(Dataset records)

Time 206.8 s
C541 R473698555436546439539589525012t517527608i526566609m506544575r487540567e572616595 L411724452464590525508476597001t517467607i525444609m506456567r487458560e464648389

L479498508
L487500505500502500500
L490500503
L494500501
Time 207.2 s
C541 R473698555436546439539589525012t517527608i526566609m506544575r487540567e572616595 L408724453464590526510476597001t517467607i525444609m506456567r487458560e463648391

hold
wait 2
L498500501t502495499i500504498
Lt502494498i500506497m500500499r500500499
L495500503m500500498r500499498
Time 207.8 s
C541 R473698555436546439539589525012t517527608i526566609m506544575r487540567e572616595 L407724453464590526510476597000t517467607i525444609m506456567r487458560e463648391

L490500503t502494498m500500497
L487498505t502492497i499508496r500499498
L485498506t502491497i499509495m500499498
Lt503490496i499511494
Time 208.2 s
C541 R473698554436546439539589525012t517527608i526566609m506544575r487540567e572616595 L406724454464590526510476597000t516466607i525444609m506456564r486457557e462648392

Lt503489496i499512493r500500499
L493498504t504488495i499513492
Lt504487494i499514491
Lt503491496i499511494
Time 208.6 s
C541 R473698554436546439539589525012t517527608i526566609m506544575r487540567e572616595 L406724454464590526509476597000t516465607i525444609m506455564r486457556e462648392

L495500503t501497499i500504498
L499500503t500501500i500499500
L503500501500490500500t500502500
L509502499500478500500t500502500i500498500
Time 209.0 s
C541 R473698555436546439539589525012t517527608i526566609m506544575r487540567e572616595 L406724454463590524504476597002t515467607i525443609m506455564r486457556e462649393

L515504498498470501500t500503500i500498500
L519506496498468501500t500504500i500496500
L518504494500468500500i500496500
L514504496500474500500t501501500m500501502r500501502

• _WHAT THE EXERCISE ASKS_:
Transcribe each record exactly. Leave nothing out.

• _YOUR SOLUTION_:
Time 206.8 s
C541 R473698555436546439539589525012t517527608i526566609m506544575r487540567e572616595 L411724452464590525508476597001t517467607i525444609m506456567r487458560e464648389

L479498508
L487500505500502500500
L490500503
L494500501
Time 207.2 s
C541 R473698555436546439539589525012t517527608i526566609m506544575r487540567e572616595 L408724453464590526510476597001t517467607i525444609m506456567r487458560e463648391

hold
wait 2
L498500501t502495499i500504498
Lt502494498i500506497m500500499r500500499
L495500503m500500498r500499498
Time 207.8 s
C541 R473698555436546439539589525012t517527608i526566609m506544575r487540567e572616595 L407724453464590526510476597000t517467607i525444609m506456567r487458560e463648391

L490500503t502494498m500500497
L487498505t502492497i499508496r500499498
L485498506t502491497i499509495m500499498
Lt503490496i499511494
Time 208.2 s
C541 R473698554436546439539589525012t517527608i526566609m506544575r487540567e572616595 L406724454464590526510476597000t516466607i525444609m506456564r486457557e462648392

Lt503489496i499512493r500500499
L493498504t504488495i499513492
Lt504487494i499514491
Lt503491496i499511494
Time 208.6 s
C541 R473698554436546439539589525012t517527608i526566609m506544575r487540567e572616595 L406724454464590526509476597000t516465607i525444609m506455564r486457556e462648392

L495500503t501497499i500504498
L499500503t500501500i500499500
L503500501500490500500t500502500
L509502499500478500500t500502500i500498500
Time 209.0 s
C541 R473698555436546439539589525012t517527608i526566609m506544575r487540567e572616595 L406724454463590524504476597002t515467607i525443609m506455564r486457556e462649393

L515504498498470501500t500503500i500498500
L519506496498468501500t500504500i500496500
L518504494500468500500i500496500
L514504496500474500500t501501500m500501502r500501502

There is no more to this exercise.